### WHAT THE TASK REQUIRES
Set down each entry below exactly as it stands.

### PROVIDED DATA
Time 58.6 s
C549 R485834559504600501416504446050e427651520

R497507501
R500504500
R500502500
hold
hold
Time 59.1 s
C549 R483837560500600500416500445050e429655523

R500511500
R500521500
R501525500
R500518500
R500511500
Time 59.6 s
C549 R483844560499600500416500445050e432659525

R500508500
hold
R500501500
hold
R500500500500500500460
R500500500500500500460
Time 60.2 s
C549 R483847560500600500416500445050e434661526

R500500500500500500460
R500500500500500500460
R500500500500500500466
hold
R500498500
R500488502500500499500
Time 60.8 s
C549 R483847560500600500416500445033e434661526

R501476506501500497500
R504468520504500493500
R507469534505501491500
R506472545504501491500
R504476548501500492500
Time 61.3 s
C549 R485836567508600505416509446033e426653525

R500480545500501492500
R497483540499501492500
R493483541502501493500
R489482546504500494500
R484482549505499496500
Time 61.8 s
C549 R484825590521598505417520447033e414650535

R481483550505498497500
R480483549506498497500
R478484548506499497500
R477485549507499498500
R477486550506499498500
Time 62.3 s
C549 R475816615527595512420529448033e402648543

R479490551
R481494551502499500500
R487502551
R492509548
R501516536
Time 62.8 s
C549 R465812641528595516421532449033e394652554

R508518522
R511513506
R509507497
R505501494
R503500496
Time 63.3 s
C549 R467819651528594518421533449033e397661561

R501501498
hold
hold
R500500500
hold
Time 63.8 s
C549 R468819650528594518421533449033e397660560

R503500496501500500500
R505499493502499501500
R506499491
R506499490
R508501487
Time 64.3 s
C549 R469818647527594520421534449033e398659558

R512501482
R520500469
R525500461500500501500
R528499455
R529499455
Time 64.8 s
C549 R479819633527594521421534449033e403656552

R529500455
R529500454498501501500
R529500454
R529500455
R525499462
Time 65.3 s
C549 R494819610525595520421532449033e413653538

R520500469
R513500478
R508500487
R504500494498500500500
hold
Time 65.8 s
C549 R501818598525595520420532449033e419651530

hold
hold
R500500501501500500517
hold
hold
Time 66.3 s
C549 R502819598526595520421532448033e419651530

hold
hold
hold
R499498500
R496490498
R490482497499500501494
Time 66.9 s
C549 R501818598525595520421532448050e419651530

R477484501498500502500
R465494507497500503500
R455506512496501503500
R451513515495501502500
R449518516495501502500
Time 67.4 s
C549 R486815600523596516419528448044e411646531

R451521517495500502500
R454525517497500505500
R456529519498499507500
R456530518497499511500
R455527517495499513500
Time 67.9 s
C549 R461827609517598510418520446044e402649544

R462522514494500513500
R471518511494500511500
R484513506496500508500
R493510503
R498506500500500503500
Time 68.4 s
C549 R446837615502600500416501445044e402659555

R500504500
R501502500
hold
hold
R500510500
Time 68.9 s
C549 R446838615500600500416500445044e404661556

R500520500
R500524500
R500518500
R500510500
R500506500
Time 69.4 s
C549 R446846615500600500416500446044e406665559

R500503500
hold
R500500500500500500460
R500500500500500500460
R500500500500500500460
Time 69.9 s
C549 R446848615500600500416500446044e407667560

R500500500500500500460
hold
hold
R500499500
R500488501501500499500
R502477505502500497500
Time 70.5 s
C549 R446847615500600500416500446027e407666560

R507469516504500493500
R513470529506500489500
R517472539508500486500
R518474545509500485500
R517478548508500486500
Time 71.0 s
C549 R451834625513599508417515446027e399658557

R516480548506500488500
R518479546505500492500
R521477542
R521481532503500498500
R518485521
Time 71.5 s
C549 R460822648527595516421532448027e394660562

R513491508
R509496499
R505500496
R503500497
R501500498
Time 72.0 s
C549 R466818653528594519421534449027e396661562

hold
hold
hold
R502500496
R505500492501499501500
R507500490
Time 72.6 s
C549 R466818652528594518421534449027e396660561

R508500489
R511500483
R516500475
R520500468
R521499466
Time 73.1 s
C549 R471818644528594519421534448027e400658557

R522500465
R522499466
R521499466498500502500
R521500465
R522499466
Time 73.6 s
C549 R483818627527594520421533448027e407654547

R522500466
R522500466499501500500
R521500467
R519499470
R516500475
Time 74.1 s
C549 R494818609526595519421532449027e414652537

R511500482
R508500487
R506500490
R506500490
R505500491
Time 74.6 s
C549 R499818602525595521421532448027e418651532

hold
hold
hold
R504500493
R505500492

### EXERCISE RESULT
Time 58.6 s
C549 R485834559504600501416504446050e427651520

R497507501
R500504500
R500502500
hold
hold
Time 59.1 s
C549 R483837560500600500416500445050e429655523

R500511500
R500521500
R501525500
R500518500
R500511500
Time 59.6 s
C549 R483844560499600500416500445050e432659525

R500508500
hold
R500501500
hold
R500500500500500500460
R500500500500500500460
Time 60.2 s
C549 R483847560500600500416500445050e434661526

R500500500500500500460
R500500500500500500460
R500500500500500500466
hold
R500498500
R500488502500500499500
Time 60.8 s
C549 R483847560500600500416500445033e434661526

R501476506501500497500
R504468520504500493500
R507469534505501491500
R506472545504501491500
R504476548501500492500
Time 61.3 s
C549 R485836567508600505416509446033e426653525

R500480545500501492500
R497483540499501492500
R493483541502501493500
R489482546504500494500
R484482549505499496500
Time 61.8 s
C549 R484825590521598505417520447033e414650535

R481483550505498497500
R480483549506498497500
R478484548506499497500
R477485549507499498500
R477486550506499498500
Time 62.3 s
C549 R475816615527595512420529448033e402648543

R479490551
R481494551502499500500
R487502551
R492509548
R501516536
Time 62.8 s
C549 R465812641528595516421532449033e394652554

R508518522
R511513506
R509507497
R505501494
R503500496
Time 63.3 s
C549 R467819651528594518421533449033e397661561

R501501498
hold
hold
R500500500
hold
Time 63.8 s
C549 R468819650528594518421533449033e397660560

R503500496501500500500
R505499493502499501500
R506499491
R506499490
R508501487
Time 64.3 s
C549 R469818647527594520421534449033e398659558

R512501482
R520500469
R525500461500500501500
R528499455
R529499455
Time 64.8 s
C549 R479819633527594521421534449033e403656552

R529500455
R529500454498501501500
R529500454
R529500455
R525499462
Time 65.3 s
C549 R494819610525595520421532449033e413653538

R520500469
R513500478
R508500487
R504500494498500500500
hold
Time 65.8 s
C549 R501818598525595520420532449033e419651530

hold
hold
R500500501501500500517
hold
hold
Time 66.3 s
C549 R502819598526595520421532448033e419651530

hold
hold
hold
R499498500
R496490498
R490482497499500501494
Time 66.9 s
C549 R501818598525595520421532448050e419651530

R477484501498500502500
R465494507497500503500
R455506512496501503500
R451513515495501502500
R449518516495501502500
Time 67.4 s
C549 R486815600523596516419528448044e411646531

R451521517495500502500
R454525517497500505500
R456529519498499507500
R456530518497499511500
R455527517495499513500
Time 67.9 s
C549 R461827609517598510418520446044e402649544

R462522514494500513500
R471518511494500511500
R484513506496500508500
R493510503
R498506500500500503500
Time 68.4 s
C549 R446837615502600500416501445044e402659555

R500504500
R501502500
hold
hold
R500510500
Time 68.9 s
C549 R446838615500600500416500445044e404661556

R500520500
R500524500
R500518500
R500510500
R500506500
Time 69.4 s
C549 R446846615500600500416500446044e406665559

R500503500
hold
R500500500500500500460
R500500500500500500460
R500500500500500500460
Time 69.9 s
C549 R446848615500600500416500446044e407667560

R500500500500500500460
hold
hold
R500499500
R500488501501500499500
R502477505502500497500
Time 70.5 s
C549 R446847615500600500416500446027e407666560

R507469516504500493500
R513470529506500489500
R517472539508500486500
R518474545509500485500
R517478548508500486500
Time 71.0 s
C549 R451834625513599508417515446027e399658557

R516480548506500488500
R518479546505500492500
R521477542
R521481532503500498500
R518485521
Time 71.5 s
C549 R460822648527595516421532448027e394660562

R513491508
R509496499
R505500496
R503500497
R501500498
Time 72.0 s
C549 R466818653528594519421534449027e396661562

hold
hold
hold
R502500496
R505500492501499501500
R507500490
Time 72.6 s
C549 R466818652528594518421534449027e396660561

R508500489
R511500483
R516500475
R520500468
R521499466
Time 73.1 s
C549 R471818644528594519421534448027e400658557

R522500465
R522499466
R521499466498500502500
R521500465
R522499466
Time 73.6 s
C549 R483818627527594520421533448027e407654547

R522500466
R522500466499501500500
R521500467
R519499470
R516500475
Time 74.1 s
C549 R494818609526595519421532449027e414652537

R511500482
R508500487
R506500490
R506500490
R505500491
Time 74.6 s
C549 R499818602525595521421532448027e418651532

hold
hold
hold
R504500493
R505500492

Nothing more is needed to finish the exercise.